Striped crown orchid

Scientific classification
- Kingdom: Plantae
- Clade: Tracheophytes
- Clade: Angiosperms
- Clade: Monocots
- Order: Asparagales
- Family: Orchidaceae
- Subfamily: Epidendroideae
- Genus: Tropidia
- Species: T. territorialis
- Binomial name: Tropidia territorialis D.L.Jones & M.A.Clem.

= Tropidia territorialis =

- Genus: Tropidia (plant)
- Species: territorialis
- Authority: D.L.Jones & M.A.Clem.

Species of orchid

Tropidia territorialis, commonly known as the striped crown orchid, is an evergreen, terrestrial plant with between three and six thin, pleated, dark green leaves and up to twenty crowded, green and white flowers. It is only known from about five places in the Northern Territory, Australia.

==Description==
Tropidia territorialis is an evergreen, terrestrial herb with thin, upright stems 100-200 mm tall with between three and six thin, pleated, dark green leaves 70-120 mm long and 15-20 mm wide. The leaves have five prominent veins. Above the leaves is a flowering stem 10-20 mm long with between ten and twenty resupinate green and white flowers. The flowers open widely and are 8-10 mm long and 6-8 mm wide. The dorsal sepal is egg-shaped, 4-6 mm long and about 3 mm wide. The lateral sepals are a similar size to the dorsal sepal and are joined to each other for half their length then spread widely apart. The petals are about the same size as the sepals.

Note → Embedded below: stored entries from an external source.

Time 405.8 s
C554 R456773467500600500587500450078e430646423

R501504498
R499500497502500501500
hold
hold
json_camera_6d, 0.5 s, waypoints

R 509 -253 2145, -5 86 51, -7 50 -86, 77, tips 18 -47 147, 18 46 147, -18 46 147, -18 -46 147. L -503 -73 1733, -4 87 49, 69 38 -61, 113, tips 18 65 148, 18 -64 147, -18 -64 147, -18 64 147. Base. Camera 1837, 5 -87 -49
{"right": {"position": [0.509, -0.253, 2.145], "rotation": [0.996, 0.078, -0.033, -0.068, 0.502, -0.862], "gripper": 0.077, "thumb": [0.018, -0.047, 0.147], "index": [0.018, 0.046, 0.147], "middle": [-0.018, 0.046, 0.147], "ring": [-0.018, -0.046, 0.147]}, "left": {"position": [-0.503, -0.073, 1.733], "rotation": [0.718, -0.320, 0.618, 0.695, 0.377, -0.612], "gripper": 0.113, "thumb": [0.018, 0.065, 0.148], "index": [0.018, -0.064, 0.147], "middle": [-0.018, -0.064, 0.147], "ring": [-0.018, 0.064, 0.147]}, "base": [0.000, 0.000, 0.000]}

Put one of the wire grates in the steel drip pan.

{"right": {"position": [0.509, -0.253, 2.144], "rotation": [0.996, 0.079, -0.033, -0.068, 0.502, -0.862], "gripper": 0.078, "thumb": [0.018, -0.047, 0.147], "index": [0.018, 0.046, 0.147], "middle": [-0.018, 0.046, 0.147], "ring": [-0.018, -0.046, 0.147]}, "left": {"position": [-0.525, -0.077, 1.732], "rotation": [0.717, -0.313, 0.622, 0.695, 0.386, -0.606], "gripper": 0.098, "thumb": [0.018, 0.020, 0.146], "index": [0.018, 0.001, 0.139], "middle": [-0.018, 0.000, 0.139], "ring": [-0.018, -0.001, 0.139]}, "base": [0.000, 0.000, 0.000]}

The labellum is 5-6 mm long, about 4 mm wide with a pouch at its base and its tip curved downwards. Flowering occurs between December and January.

==Taxonomy and naming==
Tropidia territorialis was first formally described in 2004 by David Jones and Mark Clements and the description was published in The Orchadian.

==Distribution and habitat==
The striped crown is only known from about five locations in monsoon rainforest in the Northern Territory including on Groote Eylandt.